For this post I will be outlining and highlighting the main points of Plan International’s ICT report on Senegal. I will be going to Senegal in the fall, so I thought it would be apt. The report can be found on pages 63-65 of the Plan article read for class.
ICT penetration is Senegal is above average for the region across the board. The rate of telephone connections and mobile phone users is about twice as high as the regional average. A similar trend holds for internet usage. Telephone and Internet providers exist within the ICT4$ realm in Senegal, with 3 main telephone companies and 6 primary ISPs. The government is making efforts to increase ICT access in rural areas by establishing community multimedia centers with help from UNESCO. National ICT policy in Senegal is a rough balance between several stakeholders, but the objectives include “harnessing ICTs to reduce unemployment and poverty, increase literacy and access to the healthcare, improve competitiveness and efficiency in government and private sector institutions” (PLAN 64).
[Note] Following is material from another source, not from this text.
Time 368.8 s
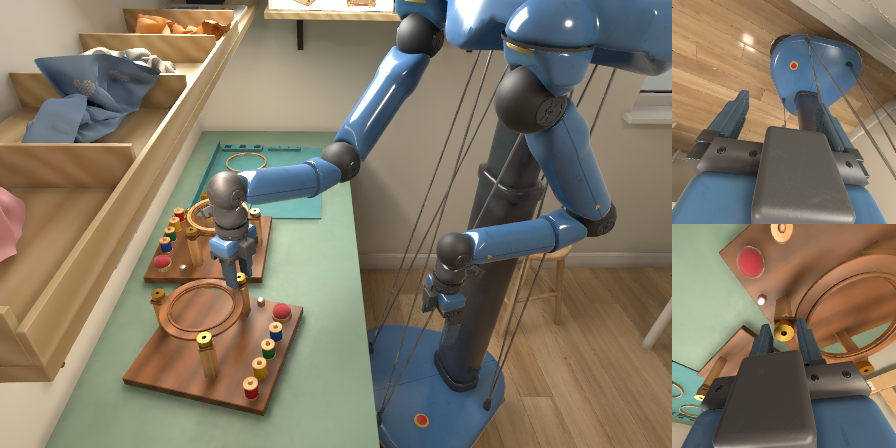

There is a specific focus on ICTs in education, mostly spearheaded by NGO’s. The projects outlined in the report focus on computer and internet training in schools or after-school programs as well as programs targeted at women.
In 2001, an earthquake struck the state of Gujarat, India. A case study by SEWA, the Self Employed Women’s Association, describes how ICT’s were used following the disaster, and what could have been done differently.
Communication is imperative after a disaster in order to coordinate the relief effort effectively. At this time, mobile phones were uncommon in Indian villages and mobile service did not return until 5 days after the earthquake. In response, the Disaster Mitigation Institute disseminated satellite phones and mobile phones to affected villages and established constant communication with areas in need of relief. The report asserts that “timely access to and proper use of Information Technology, enabled SEWA to mobilise the needed relief material and make relief effective.”
During the rehabilitation stage, the communication afforded by the ICTs allowed the affected communities to be involved in every step of their recovery and the process of rebuilding. The report states, “Twice a week, talk-back sessions of Satcom are held, where the villagers from the affected blocks participated at the village and block level in interactive dialogue with Panel of Engineers, Planners, Architects and Government officials based at Ahmedabad.” SEWA was able to collaborate and accept feedback from villages without sacrificing the speed and efficiency of recovery.
The report ends by acknowledging that access to communication technologies at the local level is vital to successful disaster recovery.
As we have learned in class, technology is often used by those in developing areas in unexpected ways. An article in the Inter Press Service tells the story of women in rural Zimbabwe using their mobile phones for financial transactions. Surely aid agencies did not predict this utilization of ICT by women in rural Africa seeing as it is hardly utilized in the most developed countries.
Here is how it works: people without bank accounts can register for mobile phone banking with their service provider and are given a mobile “e-wallet” that is linked to their phone number. The women in the article are now using this service to pay dues for their co-op, which provides a social safety net in times of disaster, economic crisis, or drought.
The benefit of this service to human development is twofold. One, it gives these women some financial independence, allowing them to make transactions without relying on a husbands bank account or long journeys. Two, it allows separated families to more easily transfer small sums of money to members in need.